It will be appreciated that during this cutting operation, as the gantry 110 moves in the forward direction, indicated by the arrow 114, the cutting torches precede the gantry 110 and are thus clearly in view, so that they can be adjusted, as in the event that the plate 90 appears to have been misaligned, and so that it is generally easier to visually monitor the progress of the cutting operation.

When the skin plates 90 for both sides of a hydrofoil structure 26 have been bent and cut into the several skin parts as described above, assembly of the hydrofoil structure is performed by first assembling three separate structural sections, the nose structural section 30, the middle structural section 32, and the tail structural section 34. The structural sections 30, 32, and 34 are then fitted together to form the completed hydrofoil structure 26.

To assemble the middle structural section 32 a skin part such as the bottom middle skin part 58 is placed on an assembly table 166 and clamped to the table top in a predetermined position, as by the use of a suitable hydraulic or mechanical clamp 168, as shown in FIG. 9. The table 166 may be provided with profiled pieces to support the curved shape of the skin section 58 accurately. Additional clamps (not shown) may be desirable to hold the skin part 58 in the desired position and keep it flat upon the top of the table 166, in order to overcome internal stresses within the middle section bottom skin part 58 which may have been released as a result of cutting the skin plate 90 into the several parts.

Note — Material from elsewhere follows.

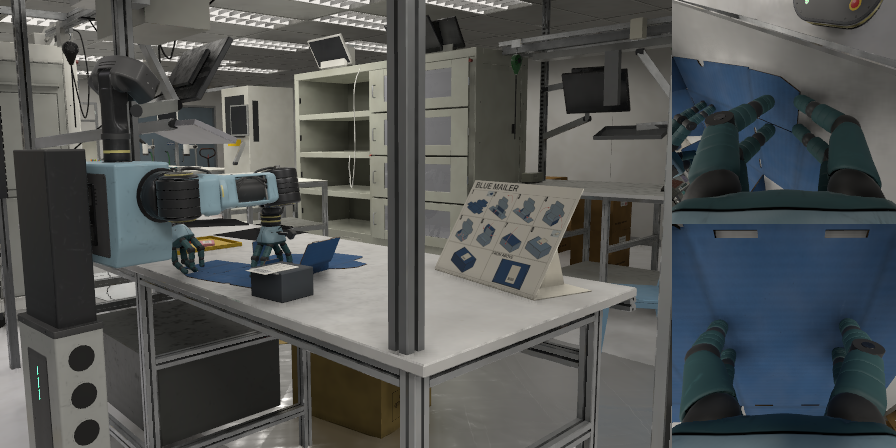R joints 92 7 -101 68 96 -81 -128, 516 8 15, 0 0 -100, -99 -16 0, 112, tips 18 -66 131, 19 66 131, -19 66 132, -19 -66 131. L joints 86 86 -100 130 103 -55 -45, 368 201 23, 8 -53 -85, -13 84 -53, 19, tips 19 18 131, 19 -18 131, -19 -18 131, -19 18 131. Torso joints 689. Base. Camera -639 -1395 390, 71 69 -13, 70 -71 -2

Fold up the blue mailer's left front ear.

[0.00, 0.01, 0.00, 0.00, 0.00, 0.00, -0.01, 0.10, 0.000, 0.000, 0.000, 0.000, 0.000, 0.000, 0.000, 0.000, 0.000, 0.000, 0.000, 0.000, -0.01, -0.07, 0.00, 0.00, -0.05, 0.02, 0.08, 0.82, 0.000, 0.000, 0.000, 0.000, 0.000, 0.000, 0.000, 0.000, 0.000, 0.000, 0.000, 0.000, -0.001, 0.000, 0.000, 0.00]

The table 166 may also be provided with several accurately located alignment stanchions 170 near which the skin part 58 may be placed and which are aligned perpendicular to the top of the table 166 to act as guides for alignment of the several webs 50 and the girder 52. The girder 52 is located as required along a margin of the skin part 58 and clamped to the stanchions 170, where it is held while it is securely tack welded to the middle bottom skin part 58. The webs 50 are then securely tack welded to the inner surface of the bottom middle skin part 58 and to the girder 52 in their predetermined locations, which may have been etched or scribed on the surface of the skin plate 90 before it was cut into the separate nose, middle, and tail skin parts. The girder 52 extends beyond the edge of the margin surface 158 to be used in interconnecting the middle structural section 32 with the nose structural section 30. Next, the girder plate member 54 may be securely tack welded to the opposite margin of the skin part 58 and to the webs 50, while the bottom middle skin part 58 remains clamped to the table 166. This forms a three sided box structure with the parallel webs 50 spaced apart along the structure.

Next, as shown in FIG. 10, the bottom skin part 58 is released from the table top and the partially assembled middle structural section is then rolled 90 degrees and the webs 50 may be more completely welded to the girders 52 and d54 and to the bottom skin part 58 to structurally unite the webs 50, girders 52 and 54, and the skin sheet 58.

This completion welding may best be accomplished in a careful sequence to minimize the expansion and shrinkage effects of heating and cooling, and to provide a structure that is straight and free from unnecessary included stress upon completion of the welding. For example, welding can be begun along the web 50 nearest the middle of the length of the hydrofoil structure 26, first welding every second web 50 to the girder plate 52, in the angle on one side of each such web, then rolling the middle structural section 32 and welding along both sides of each of the same webs 50 to attach them to the girder plate 54, and thereafter also welding one side of the previously unwelded webs 50 to the girder 54. Next the middle structural section 32 can be rolled back 180 degrees and the remaining unwelded angles can be welded to connect the webs 50 completely to the first girder 52, after which the section can be again turned over and the remaining unwelded corners can be welded to completely fasten the remaining webs 50 to the girder plate 54.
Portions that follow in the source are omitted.